Paul McGrath, the Globe & Mail

"More whacko artsy-fartsy than punk, the Dishes are as clever and funny looking as Split Enz in their own reserved Canadian fashion...avant-garde malarky..."

The Georgia Straight

"With sweet sounds a la Ricky Ricardo, the Dishes are decidedly the easy-listening flip-side of Canadian punk."

Bonnie Hurowitz, Miss Chatelaine Magazine

"Artiste punkers, the Dishes' lyrics are clever and mildly satirical, and their stage wear includes short hair and straight pants, white shirts with skinny black ties."

Tom Hopkins, Macleans Magazine

"If parents are afraid of their kids getting involved with punk groups like the Ramones, direct them to the Dishes."

Markham Economist

"The Dishes, one of the major art-oriented bands, have a cabaret approach to punk. Their performances are built around carefully developed themes and motifs. They play to West Side Story with the sound turned off, lip-synch to Gary Lewis and the Playboys and dress like civil servants."

The Vancouver Province

“Toronto’s new wave band, the Dishes represent our fair city in Winnipeg tonight at the opening of the Winnipeg Art Gallery. They will be part of the 1984 Miss General Idea Rehearsal Pageant. There will be no pageant, you understand, only the rehearsal. Murray Ball, the Dishes’ lead singer, will sing a song called Hot Property from a ladder, where he will be in hip boots and fireman’s hat and cape. During the song, he will reveal his street clothes, a pink sleeveless top that buckles under the armpits, orange pants with buckles from knee to knee, and an assortment of chains which hold his mid-section together. A great deal of money is being spent for the special effects: they plan to burn the entire set for the show to ashes. Winnipeg will never be the same again.”

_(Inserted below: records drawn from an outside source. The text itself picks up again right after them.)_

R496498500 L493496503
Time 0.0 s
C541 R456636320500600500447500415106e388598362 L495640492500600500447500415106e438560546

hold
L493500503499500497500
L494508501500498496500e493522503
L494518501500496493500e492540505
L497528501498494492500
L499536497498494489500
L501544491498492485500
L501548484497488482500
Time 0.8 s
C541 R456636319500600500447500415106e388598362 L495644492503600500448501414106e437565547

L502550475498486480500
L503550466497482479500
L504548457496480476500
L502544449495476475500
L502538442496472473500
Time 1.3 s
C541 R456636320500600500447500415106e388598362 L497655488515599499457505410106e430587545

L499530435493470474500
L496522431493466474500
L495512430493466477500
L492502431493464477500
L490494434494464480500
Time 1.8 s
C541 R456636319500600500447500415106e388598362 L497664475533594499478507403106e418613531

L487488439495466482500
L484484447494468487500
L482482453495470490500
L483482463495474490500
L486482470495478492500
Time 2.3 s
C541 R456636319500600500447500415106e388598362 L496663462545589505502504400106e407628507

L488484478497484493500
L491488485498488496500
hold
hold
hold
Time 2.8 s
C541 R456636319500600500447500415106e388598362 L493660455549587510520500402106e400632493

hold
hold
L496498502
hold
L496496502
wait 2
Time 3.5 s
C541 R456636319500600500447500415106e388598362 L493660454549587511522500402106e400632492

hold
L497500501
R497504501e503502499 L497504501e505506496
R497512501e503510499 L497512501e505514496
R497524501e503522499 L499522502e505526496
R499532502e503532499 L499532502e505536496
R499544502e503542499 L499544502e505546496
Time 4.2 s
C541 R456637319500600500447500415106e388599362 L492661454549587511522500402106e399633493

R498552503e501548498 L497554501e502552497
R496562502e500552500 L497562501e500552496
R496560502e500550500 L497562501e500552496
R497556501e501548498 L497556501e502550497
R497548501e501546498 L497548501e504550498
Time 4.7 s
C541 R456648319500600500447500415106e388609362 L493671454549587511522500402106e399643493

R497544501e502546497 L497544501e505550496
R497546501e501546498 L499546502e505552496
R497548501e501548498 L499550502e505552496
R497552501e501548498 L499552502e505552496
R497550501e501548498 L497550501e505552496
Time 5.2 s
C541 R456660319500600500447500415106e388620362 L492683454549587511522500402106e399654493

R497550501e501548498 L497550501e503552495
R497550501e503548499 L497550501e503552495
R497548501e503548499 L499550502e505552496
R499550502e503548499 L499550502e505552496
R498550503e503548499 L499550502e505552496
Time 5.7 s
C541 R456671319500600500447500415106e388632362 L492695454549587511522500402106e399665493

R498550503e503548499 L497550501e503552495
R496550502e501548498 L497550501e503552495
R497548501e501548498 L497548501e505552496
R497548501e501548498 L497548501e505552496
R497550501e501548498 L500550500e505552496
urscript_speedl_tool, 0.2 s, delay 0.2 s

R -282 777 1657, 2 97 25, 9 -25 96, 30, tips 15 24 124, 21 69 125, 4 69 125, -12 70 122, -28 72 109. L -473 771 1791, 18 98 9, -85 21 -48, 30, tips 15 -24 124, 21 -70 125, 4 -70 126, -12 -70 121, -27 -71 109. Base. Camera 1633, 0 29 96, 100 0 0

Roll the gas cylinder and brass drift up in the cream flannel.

Gary Dunford, the Toronto Sun

“The Dishes’ Kitschenette concert at OCA saw the stage hung with laundry and strewn with mannequins posed and costumed as exhausted housewives ironing. They were introduced by a drum majorette who dropped her baton. The songs, too, are normal in the extreme. At least, the song titles are. Murray Ball has a remarkable voice — closer in timbre to a saxophone than a human of any gender — and a great stage presence, like a David Bowie doll that’s been wound-up too tight.”